Case Name: Pedro HERNANDEZ-GONZALEZ; et al., Petitioners, v. Alberto R. GONZALES, Attorney General, Respondent
Court: United States Court of Appeals for the Ninth Circuit
Jurisdiction: United States
Decision Date: 2006-11-09
Citations: 205 F. App'x 552
Docket Number: No. 04-75519
Parties: Pedro HERNANDEZ-GONZALEZ; et al., Petitioners, v. Alberto R. GONZALES, Attorney General, Respondent.
Judges: Before: LEAVY, GOULD, and CLIFTON, Circuit Judges.
Reporter: West's Federal Appendix
Volume: 205
Pages: 552–553

Head Matter:
Pedro HERNANDEZ-GONZALEZ; et al., Petitioners, v. Alberto R. GONZALES, Attorney General, Respondent.
No. 04-75519.
United States Court of Appeals, Ninth Circuit.
Submitted Nov. 6, 2006.
Filed Nov. 9, 2006.
Teresa Salazar, Martin Resendez Guajardo, Esq., Law Offices of Martin Resendez Guajardo, San Francisco, CA, for Petitioners.

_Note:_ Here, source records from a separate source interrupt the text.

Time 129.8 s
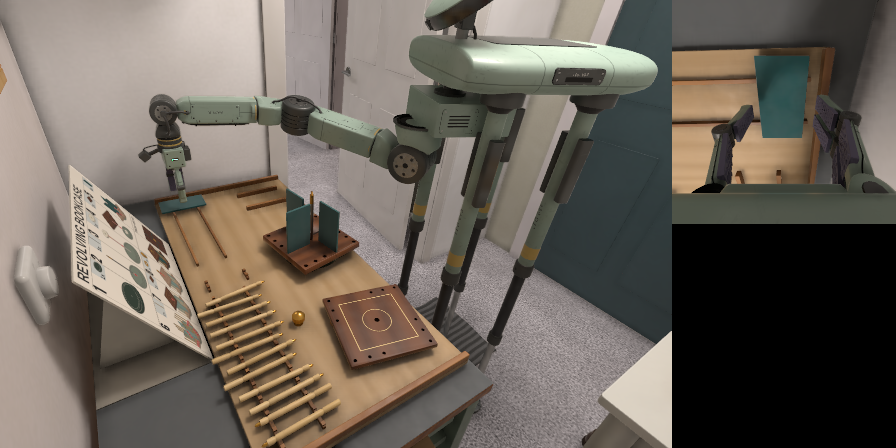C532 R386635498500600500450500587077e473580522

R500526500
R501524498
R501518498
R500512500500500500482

Ronald E. LeFevre, Chief Counsel, Office of the District Counsel, San Francisco, CA, Joan E. Smiley, Esq., Carl H. McIntyre, Jr., U.S. Department of Justice, Washington, DC, for Respondent.
Before: LEAVY, GOULD, and CLIFTON, Circuit Judges.

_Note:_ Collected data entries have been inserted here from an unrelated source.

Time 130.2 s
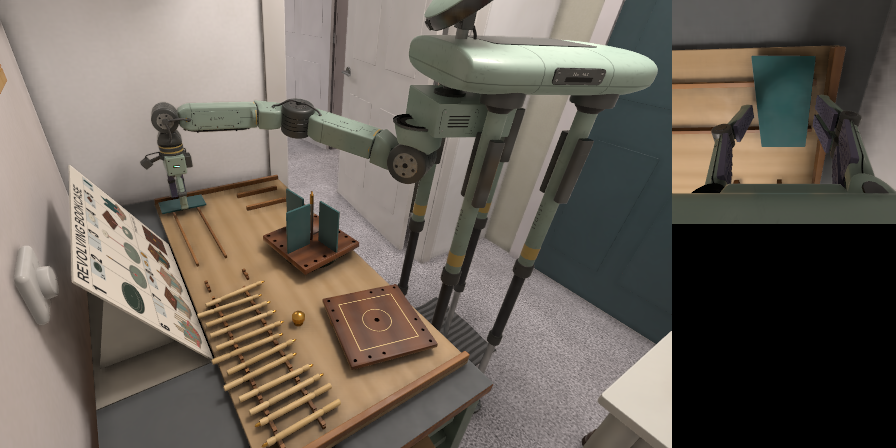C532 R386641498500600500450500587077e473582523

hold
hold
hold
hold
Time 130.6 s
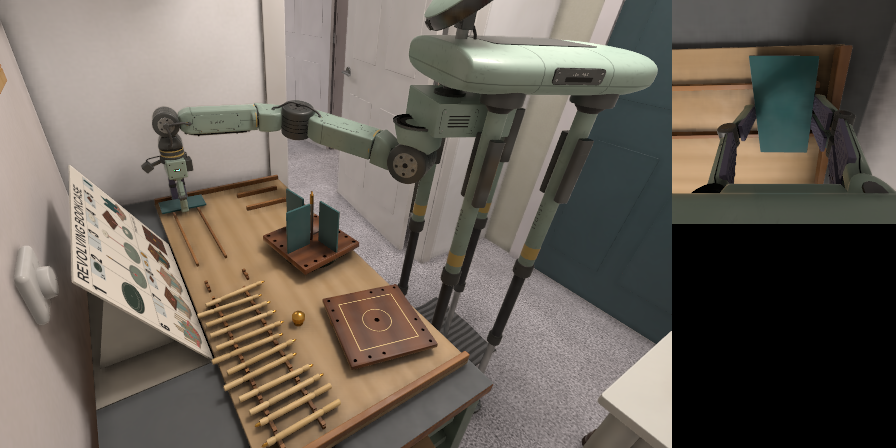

The panel unanimously finds this case suitable for decision without oral argument. See Fed. R.App. P. 34(a)(2).

Opinion:
MEMORANDUM
Pedro Hernandez-Gonzalez, his wife Maria Isabel Villa Hernandez, and their children Anna Laura Hernandez-Villa and Pedro Enrique Hernandez-Villa, natives and citizens of Mexico, petition for review of the Board of Immigration Appeals' order affirming without opinion an immigration judge's ("IJ") order pretermitting their applications for suspension of deportation. We have jurisdiction under 8 U.S.C. § 1252. We review de novo an agency's interpretation of a statute and claims of constitutional violations in immigration proceedings. See Ram v. INS, 243 F.3d 510, 513-516 (9th Cir.2001). We grant the petition for review.
The IJ found that Pedro Hernandez-Gonzalez met the hardship and moral character requirements for suspension of deportation relief, but pretermitted the application on the basis that he was unable to establish seven years continuous physical presence. Although Hernandez-Gonzalez was issued an Order to Show Cause ("OSC") in 1982 and ordered deported, the IJ failed to consider whether Hernandez-Gonzalez may have once again began to accrue time for the purpose of suspension of deportation after re-entering the United States. See 8 U.S.C. § 1252b (1996). Accordingly, we remand to the agency to make this determination in the first instance. See INS v. Ventura, 537 U.S. 12, 123 S.Ct. 353, 154 L.Ed.2d 272 (2002).
With respect to the remaining three petitioners, the IJ properly pretermitted their applications for suspension of deportation based on the OSC issued to them in 1989. See Ram, 243 F.3d at 515. Morever, the application of the stop-time rule to these petitioners was not unconstitutional. See id. at 517.
As to all the petitioners, we remand under Padilla-Padilla v. Gonzales, 463 F.3d 972, 981-82 (9th Cir.2006) because the BIA erred by shortening the voluntary departure period in a streamlined order.
PETITION FOR REVIEW GRANTED; REMANDED.
This disposition is not appropriate for publication and may not be cited to or by the courts of this circuit except as provided by 9th Cir. R. 36-3.